Blanche’s announcement also drew attention for how it echoes Trump’s longer-running claims about the Justice Department under the Biden administration. The AP report noted that the fund’s rationale centers on the idea that prosecutors and investigators previously targeted Trump and his allies, while Democrats argued the Justice Department faced similar claims during Biden’s term. The fund’s framing did not address, in the Justice Department announcement, how investigations and prosecutions of Trump’s political opponents under his watch have raised similar allegations of politicized enforcement.

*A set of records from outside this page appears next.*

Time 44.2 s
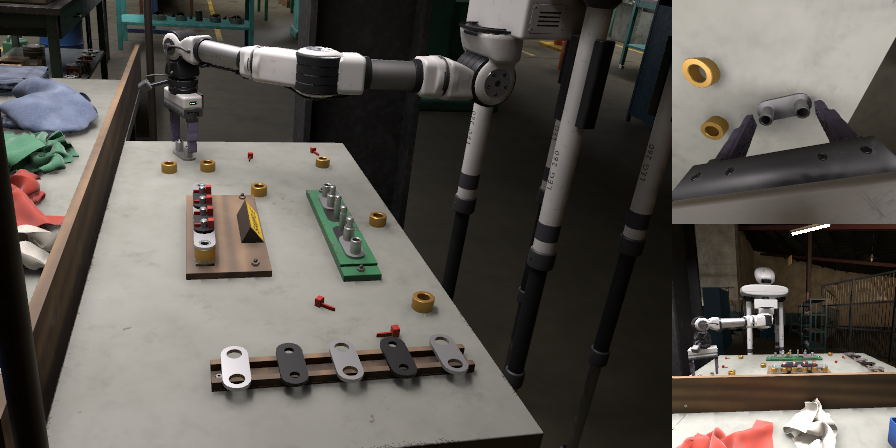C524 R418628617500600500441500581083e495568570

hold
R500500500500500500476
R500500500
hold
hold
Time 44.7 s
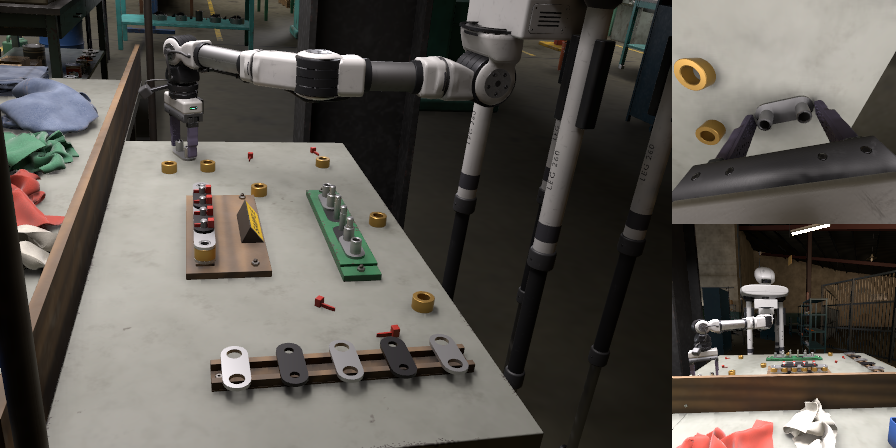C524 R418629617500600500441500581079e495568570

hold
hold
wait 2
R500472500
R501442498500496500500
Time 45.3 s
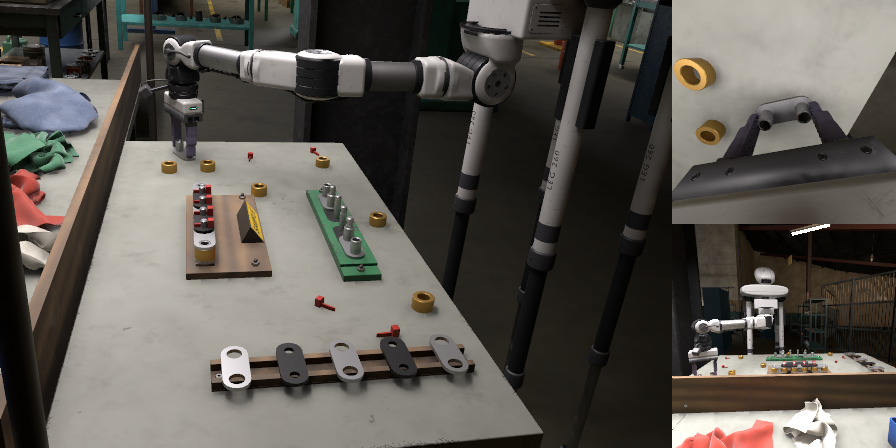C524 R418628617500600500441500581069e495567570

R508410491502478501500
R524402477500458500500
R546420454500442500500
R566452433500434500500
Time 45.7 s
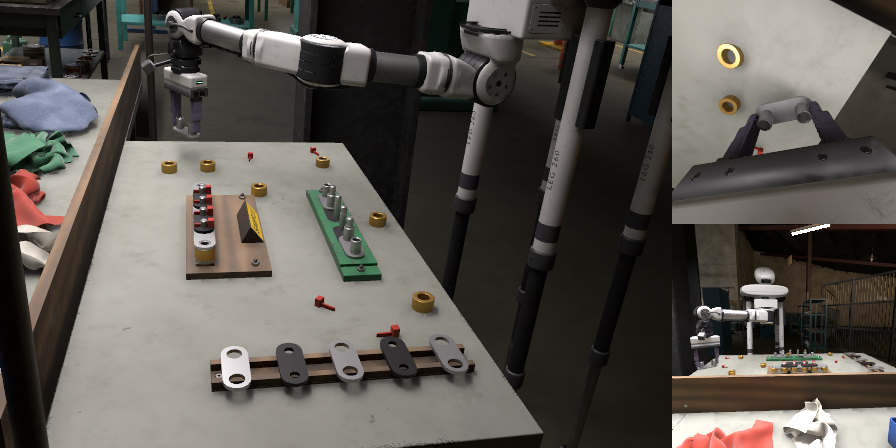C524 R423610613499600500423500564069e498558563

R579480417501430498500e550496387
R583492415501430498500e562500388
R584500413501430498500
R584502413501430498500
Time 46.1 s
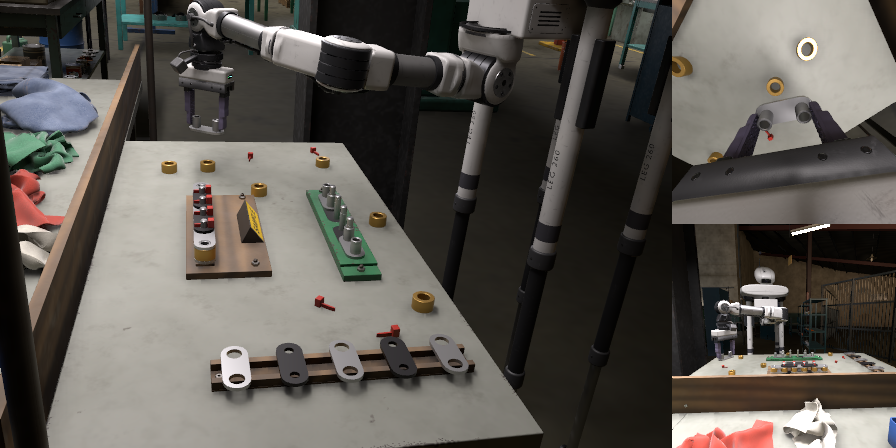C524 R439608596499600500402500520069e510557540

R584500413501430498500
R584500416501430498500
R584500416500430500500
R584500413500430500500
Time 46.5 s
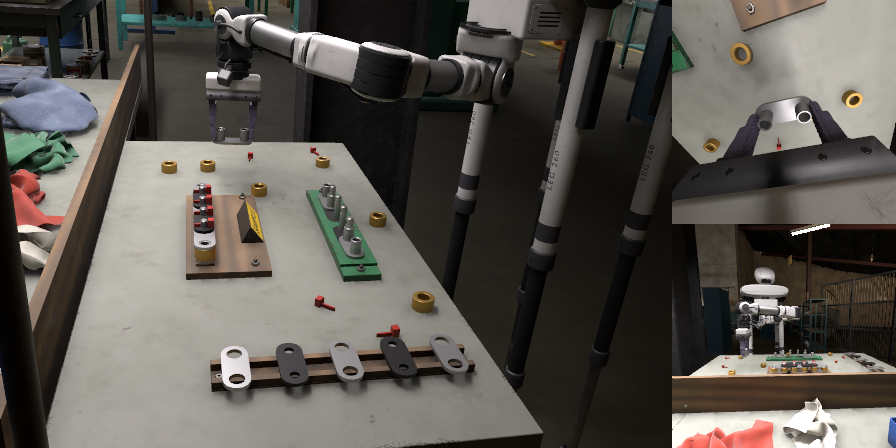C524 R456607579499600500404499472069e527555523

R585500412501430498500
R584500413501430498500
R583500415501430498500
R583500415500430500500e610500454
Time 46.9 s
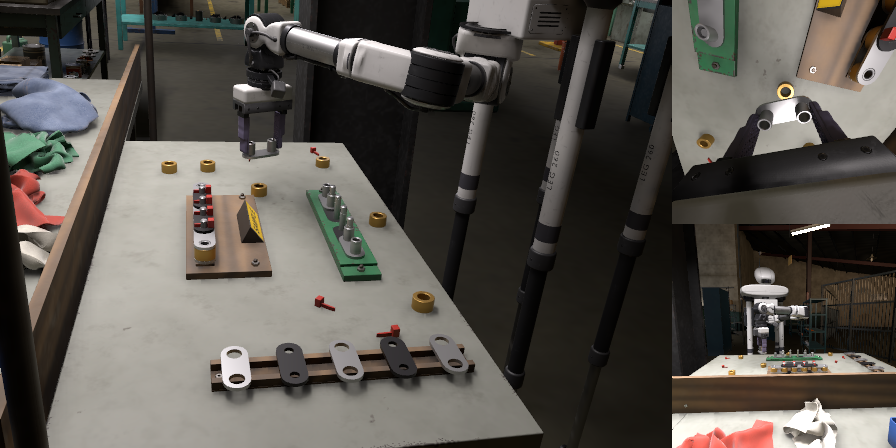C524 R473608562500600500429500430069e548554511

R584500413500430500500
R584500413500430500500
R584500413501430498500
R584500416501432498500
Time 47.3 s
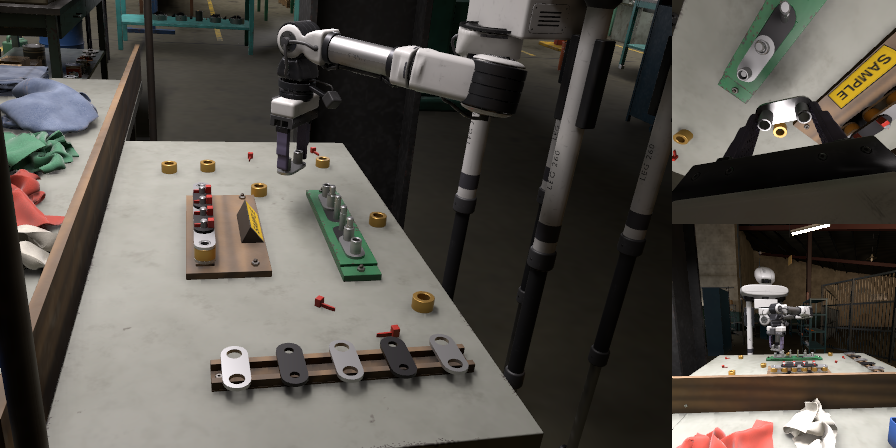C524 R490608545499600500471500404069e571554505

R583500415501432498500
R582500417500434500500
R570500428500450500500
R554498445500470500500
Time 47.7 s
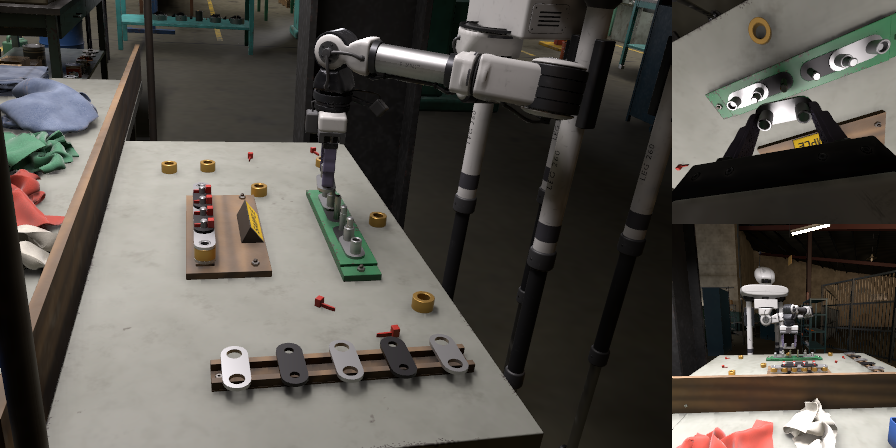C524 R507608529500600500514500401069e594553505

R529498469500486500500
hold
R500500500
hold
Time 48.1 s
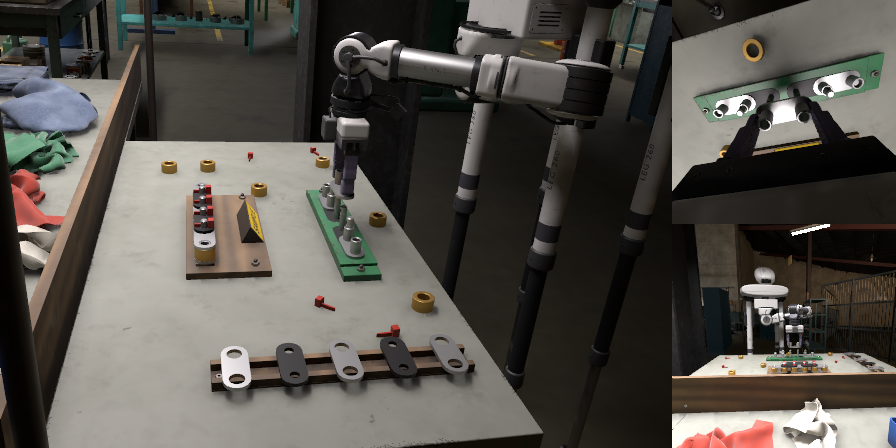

The announcement came after Trump and his family, along with the Trump Organization, agreed to drop their lawsuit against the IRS and Treasury Department. Their $10 billion suit alleged that a leak of confidential tax records caused reputational and financial harm and negatively affected their public standing. The Justice Department said that deal helped resolve that litigation and enabled the creation of the fund.
Asked Monday about whether individuals who committed violence in connection with the Jan. 6, 2021, attack should receive compensation through the fund, Trump said, “It’ll all be dependent on a committee.” He added: “I didn’t do this deal. It was told to me yesterday.” The AP report said prosecutors charged about 1,500 people in connection with the riot and that Trump, on his first day in office of his second term, pardoned or commuted prison sentences or dismissed cases for those defendants.
In a separate critique, the AP report said critics pointed to the possibility that the fund could benefit allies who were investigated and charged during the Biden administration, including Steve Bannon and Peter Navarro, both of whom have denied wrongdoing. Democrats and ethics watchdogs also argued that the administration’s ability to direct money without explicit congressional approval increases the risk that eligibility decisions could favor political allies.
A group of nearly 100 members of Congress filed a brief aimed at setting up a legal challenge, according to the AP report. Rep. Jamie Raskin, the top Democrat on the House Judiciary Committee, called the case “nothing but a racket” and said it was designed “to take $1.7 billion of taxpayer dollars out of the Treasury and pour it into a huge slush fund for Trump at DOJ to hand out to his private militia of insurrectionists, rioters, and white supremacists.” The AP report also said Sen. Elizabeth Warren, D-Mass., called the fund “corruption on steroids” and that she and other Democratic lawmakers introduced legislation last month that would ban the sitting president and vice president from collecting settlement payments from the U.S., among other provisions.